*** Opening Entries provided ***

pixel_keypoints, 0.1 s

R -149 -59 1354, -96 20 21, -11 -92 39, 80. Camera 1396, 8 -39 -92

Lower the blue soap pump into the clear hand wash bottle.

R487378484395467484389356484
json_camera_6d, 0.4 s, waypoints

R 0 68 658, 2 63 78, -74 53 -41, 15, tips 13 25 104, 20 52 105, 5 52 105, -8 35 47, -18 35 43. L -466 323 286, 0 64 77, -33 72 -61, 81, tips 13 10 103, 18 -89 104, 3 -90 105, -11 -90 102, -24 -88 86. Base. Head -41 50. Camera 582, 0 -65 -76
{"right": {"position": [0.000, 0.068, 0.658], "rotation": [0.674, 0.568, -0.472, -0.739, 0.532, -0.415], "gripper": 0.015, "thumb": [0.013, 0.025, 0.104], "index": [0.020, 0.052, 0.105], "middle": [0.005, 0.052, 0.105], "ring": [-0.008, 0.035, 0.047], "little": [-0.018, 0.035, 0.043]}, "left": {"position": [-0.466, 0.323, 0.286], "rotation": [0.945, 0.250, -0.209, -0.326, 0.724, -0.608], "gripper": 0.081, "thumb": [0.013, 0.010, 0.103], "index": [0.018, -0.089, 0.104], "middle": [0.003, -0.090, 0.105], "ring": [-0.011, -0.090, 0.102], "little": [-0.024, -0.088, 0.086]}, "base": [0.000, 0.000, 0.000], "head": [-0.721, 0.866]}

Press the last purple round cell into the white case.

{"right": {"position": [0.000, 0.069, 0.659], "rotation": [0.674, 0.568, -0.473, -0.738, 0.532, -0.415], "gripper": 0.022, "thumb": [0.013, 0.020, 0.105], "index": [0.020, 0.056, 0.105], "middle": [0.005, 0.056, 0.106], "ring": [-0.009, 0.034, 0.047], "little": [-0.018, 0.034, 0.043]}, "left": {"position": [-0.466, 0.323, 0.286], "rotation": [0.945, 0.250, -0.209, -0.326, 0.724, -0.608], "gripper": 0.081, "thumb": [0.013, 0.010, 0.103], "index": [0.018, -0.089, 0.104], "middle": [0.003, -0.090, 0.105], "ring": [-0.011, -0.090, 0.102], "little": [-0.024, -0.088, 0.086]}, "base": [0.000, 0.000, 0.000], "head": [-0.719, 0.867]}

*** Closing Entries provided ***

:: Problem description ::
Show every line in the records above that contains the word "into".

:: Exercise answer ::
Lower the blue soap pump into the clear hand wash bottle.
Press the last purple round cell into the white case.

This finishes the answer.